Carlos Lombardi garante que ''Kubanacan'' vai ser uma novela alto-astral, engraçada e, acima de tudo, a mais romântica que escreveu até hoje. Para interpretar a história, que estréia hoje, o autor coloca em cena a sua ''companhia lombardiana de tevê'', novamente encabeçada por Daniele Winits, que vai enlouquecer o trio de galãs Marcos Pasquim, Vladimir Brichta e Humberto Martins. No elenco fixo, presenças cativas reaparecem, como Betty Lago, André Mattos e Nair Bello, além de participações, como as de Paulo Betti, Cristiana Oliveira e Marcelo Novaes. ''Realmente formamos uma companhia de comédia, com elenco e estilo bem-definidos'', confirma o diretor Wolf Maya.
''Kubanacan'' se passa na década de 50 numa fictícia ilha do Caribe. A temperatura raramente é menor do que 30º C, a língua é o espanhol e o principal produto local de exportação, a banana. Humberto Martins vive o General Camacho, que chegou ao poder através de um golpe de estado, armado com a primeira-dama vivida por Betty Lago. A história, na verdade, é uma versão bem-humorada dos últimos 50 anos da América Latina, com seus governos ditatoriais, escândalos de corrupção e a sensualidade, a marca do povo que vive abaixo da linha do Equador.
A trama se passa em duas cidades encravadas na ilha de Kubanacan. Em Santiago fica a aldeia de pescadores, onde mora a bela Marisol, papel de Danielle Winits, que está morena e com lentes de contato cor de mel. Após a chegada do desmemoriado Esteban, de Marcos Pasquim, o cotidiano do pacato lugar se altera. Ele dá uma surra em Enrico, vivido por Vladimir Brichta, e acaba roubando a namorada do pescador, no caso, a estonteante Marisol. Esteban, porém, não lembra, ou finge não lembrar, do passado. ''É difícil compor um personagem no escuro'', ressalta Pasquim.

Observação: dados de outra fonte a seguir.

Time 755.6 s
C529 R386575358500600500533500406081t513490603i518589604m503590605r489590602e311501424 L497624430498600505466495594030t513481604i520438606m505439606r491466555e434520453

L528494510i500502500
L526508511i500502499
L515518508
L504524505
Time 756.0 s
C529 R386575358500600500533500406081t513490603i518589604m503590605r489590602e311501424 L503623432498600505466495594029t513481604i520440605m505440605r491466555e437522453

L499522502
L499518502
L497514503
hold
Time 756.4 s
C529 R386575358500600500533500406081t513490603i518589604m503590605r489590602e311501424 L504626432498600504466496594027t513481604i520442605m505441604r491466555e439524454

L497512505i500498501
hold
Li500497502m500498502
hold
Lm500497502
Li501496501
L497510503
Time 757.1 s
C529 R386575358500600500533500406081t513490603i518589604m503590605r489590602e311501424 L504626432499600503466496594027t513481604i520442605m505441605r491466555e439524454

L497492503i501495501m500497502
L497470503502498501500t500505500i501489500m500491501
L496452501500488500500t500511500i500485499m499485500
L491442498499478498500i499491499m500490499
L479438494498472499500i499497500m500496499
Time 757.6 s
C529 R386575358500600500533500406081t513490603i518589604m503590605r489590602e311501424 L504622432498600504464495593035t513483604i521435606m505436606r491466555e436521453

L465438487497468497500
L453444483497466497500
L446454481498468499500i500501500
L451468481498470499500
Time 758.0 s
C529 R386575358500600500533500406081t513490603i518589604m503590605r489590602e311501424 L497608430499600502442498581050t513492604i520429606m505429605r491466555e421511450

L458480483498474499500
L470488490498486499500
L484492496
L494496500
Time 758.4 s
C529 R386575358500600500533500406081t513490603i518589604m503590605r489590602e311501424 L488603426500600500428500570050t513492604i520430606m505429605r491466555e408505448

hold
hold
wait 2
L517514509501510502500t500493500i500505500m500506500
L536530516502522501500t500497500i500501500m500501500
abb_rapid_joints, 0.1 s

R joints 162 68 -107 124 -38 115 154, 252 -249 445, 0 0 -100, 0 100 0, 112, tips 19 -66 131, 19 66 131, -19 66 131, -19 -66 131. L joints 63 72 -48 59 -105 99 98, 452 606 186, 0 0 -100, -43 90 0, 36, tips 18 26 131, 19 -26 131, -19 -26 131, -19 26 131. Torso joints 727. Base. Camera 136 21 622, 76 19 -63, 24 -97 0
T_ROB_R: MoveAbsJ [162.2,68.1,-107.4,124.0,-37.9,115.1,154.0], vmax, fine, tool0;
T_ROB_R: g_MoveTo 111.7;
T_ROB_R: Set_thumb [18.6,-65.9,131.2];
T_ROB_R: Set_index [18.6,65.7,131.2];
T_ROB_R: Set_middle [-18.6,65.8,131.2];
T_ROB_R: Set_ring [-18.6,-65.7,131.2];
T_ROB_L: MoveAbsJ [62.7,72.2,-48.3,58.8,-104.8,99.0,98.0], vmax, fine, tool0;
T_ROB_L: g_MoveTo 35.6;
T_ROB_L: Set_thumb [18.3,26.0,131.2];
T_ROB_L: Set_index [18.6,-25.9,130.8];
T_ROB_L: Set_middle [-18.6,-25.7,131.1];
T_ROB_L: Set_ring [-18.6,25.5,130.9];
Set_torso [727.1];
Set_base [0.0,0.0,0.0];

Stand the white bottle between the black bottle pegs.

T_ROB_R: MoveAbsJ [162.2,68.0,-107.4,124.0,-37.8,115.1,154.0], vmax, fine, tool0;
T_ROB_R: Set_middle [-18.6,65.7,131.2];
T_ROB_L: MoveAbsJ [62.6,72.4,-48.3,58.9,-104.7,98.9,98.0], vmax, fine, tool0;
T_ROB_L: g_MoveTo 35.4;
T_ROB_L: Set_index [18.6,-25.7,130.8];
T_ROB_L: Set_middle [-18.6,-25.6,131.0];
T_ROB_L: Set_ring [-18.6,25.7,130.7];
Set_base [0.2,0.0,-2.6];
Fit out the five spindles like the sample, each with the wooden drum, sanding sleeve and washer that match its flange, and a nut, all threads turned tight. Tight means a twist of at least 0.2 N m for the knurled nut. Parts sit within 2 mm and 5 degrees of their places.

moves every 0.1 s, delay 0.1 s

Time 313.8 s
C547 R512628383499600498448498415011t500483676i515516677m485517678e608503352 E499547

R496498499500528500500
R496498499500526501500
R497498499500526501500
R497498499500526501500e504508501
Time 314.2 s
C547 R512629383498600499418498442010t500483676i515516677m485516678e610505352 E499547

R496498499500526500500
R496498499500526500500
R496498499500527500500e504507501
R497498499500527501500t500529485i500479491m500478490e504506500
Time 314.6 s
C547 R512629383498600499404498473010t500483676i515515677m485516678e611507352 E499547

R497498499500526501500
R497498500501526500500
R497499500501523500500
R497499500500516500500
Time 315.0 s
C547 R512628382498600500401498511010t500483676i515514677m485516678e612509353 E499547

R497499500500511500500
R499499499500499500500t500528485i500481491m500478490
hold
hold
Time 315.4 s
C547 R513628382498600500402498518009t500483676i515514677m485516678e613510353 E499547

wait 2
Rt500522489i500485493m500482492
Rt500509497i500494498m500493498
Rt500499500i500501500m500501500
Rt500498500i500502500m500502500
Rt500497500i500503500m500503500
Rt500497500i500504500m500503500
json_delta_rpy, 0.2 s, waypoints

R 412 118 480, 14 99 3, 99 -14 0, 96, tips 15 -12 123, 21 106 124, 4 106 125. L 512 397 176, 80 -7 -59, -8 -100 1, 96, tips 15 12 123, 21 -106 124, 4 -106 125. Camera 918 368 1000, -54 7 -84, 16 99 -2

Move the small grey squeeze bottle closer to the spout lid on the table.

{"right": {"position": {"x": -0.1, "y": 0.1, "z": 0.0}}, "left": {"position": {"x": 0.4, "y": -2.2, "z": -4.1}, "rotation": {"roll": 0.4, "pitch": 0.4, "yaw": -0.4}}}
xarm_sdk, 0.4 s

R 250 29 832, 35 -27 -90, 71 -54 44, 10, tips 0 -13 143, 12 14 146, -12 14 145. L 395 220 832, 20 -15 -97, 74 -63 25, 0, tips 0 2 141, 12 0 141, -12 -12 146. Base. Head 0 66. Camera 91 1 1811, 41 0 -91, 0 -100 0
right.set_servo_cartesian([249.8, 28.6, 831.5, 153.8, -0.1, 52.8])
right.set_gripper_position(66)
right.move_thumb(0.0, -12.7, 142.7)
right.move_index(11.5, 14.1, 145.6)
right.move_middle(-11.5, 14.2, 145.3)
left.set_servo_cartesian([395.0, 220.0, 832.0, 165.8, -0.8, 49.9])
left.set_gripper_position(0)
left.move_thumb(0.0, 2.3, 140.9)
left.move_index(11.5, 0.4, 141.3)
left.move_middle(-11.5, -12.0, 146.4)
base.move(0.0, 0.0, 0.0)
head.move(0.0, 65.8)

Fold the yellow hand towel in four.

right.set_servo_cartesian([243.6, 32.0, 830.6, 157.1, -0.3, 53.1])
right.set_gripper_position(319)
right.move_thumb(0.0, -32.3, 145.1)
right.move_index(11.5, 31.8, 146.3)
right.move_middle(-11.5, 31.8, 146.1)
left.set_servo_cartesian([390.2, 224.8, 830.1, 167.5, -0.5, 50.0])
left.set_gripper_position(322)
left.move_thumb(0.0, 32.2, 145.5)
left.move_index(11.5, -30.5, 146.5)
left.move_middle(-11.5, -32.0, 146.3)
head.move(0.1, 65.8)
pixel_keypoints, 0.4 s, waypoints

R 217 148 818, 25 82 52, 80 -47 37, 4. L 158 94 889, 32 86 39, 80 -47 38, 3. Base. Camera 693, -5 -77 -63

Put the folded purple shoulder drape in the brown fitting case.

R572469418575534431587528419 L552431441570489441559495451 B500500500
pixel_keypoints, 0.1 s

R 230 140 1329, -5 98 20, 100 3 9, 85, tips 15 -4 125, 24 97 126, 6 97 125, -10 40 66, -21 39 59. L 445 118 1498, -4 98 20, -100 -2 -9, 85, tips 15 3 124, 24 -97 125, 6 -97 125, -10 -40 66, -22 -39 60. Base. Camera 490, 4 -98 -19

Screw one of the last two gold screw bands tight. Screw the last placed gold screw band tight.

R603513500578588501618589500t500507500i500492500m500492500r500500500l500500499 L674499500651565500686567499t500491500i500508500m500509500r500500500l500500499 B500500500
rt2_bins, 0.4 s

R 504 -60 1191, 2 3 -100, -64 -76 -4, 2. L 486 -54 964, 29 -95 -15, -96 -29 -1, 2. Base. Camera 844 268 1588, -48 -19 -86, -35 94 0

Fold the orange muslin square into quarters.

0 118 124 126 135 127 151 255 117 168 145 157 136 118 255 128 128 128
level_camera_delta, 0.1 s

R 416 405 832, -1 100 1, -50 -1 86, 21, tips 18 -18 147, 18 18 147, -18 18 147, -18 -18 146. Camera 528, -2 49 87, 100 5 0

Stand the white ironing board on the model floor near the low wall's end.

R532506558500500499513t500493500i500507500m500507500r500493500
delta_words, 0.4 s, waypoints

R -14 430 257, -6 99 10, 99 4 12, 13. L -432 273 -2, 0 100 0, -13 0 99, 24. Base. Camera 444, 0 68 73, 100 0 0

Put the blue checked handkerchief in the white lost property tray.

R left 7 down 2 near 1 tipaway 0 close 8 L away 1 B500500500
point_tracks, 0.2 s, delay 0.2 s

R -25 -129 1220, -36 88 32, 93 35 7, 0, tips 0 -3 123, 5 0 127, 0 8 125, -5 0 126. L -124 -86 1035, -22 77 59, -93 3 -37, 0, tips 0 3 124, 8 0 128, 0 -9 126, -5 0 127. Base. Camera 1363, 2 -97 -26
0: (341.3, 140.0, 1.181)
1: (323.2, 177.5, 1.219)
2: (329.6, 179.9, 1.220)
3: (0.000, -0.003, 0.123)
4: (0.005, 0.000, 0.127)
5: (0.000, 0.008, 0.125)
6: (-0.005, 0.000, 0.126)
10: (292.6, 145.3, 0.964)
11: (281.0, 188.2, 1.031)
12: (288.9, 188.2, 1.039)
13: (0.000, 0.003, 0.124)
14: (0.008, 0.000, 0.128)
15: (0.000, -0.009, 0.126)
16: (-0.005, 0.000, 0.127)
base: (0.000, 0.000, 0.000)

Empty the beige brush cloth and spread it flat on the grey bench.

Já na capital, La Bendita, o Palácio do Governo Kubanaquense fica no lado rico. É lá onde mora a dupla Humberto Martins e Betty Lago com seus três filhos, papéis de Iran Malfitano, Daniel Del Sarto e Tatyane Fontinhas Goulart. Os corredores palacianos viram palco para as principais tramóias da história, o que vai dividir os personagens entre os que estão do lado do general e os que ficam com a primeira-dama. Do outro lado da cidade fica o cortiço, onde mora o núcleo encabeçado por Nair Bello, que vive Dona Dolores, mãe das personagens de Adriana Esteves e Carolina Ferraz.
''Kubanacan'' dá um salto de 1950 para 1958 logo no segundo capítulo. Há oito anos no poder e acusado de corrupção, o ditador Camacho coloca o filho Carlito, papel de Iran Malfitano, para concorrer à presidência. O problema é que ele é um bon-vivant que vive bêbado. ''As moças da ilha disputam as atenções do único filho do general'', gaba-se o ator. Mas Carlito é rejeitado pelo povo e Camacho convida um advogado de Miami para representar o Governo nas eleições. A surpresa é que o tal homem é um sósia perfeito de Esteban, que a esta altura procura por Marisol na capital, onde ela foi para tentar subir na vida.
Quem vai destoar do visual moreno de ''Kubanacan'' é Françoise Fourton e Mário Gomes. Os dois vão viver o casal Concheta e Ferdinando, ambos louríssimos. Ele é um político abobalhado e símbolo nacional do bom homem traído, já que a esposa é amante do milionário Augustín, papel de André Mattos. ''A Concheta acha o marido um palerma e vai querer casar com Augustín após entrar para a vida pública'', adianta Françoise. Já Mário Gomes, que atua em novelas de Lombardi desde ''Vereda Tropical'', em 1984, está gostando da nova cor dos cabelos. ''É meu primeiro louro. Espero não chocar o espectador'', brinca o ator. Augustín, aliás, é um dos maiores contrabandistas da ilha e não esquece a primeira-dama Mercedes, seu primeiro amor. ''O Lombardi cruza os núcleos. É melhor do que contracenar a novela inteira com uma só pessoa'', reconhece Betty Lago.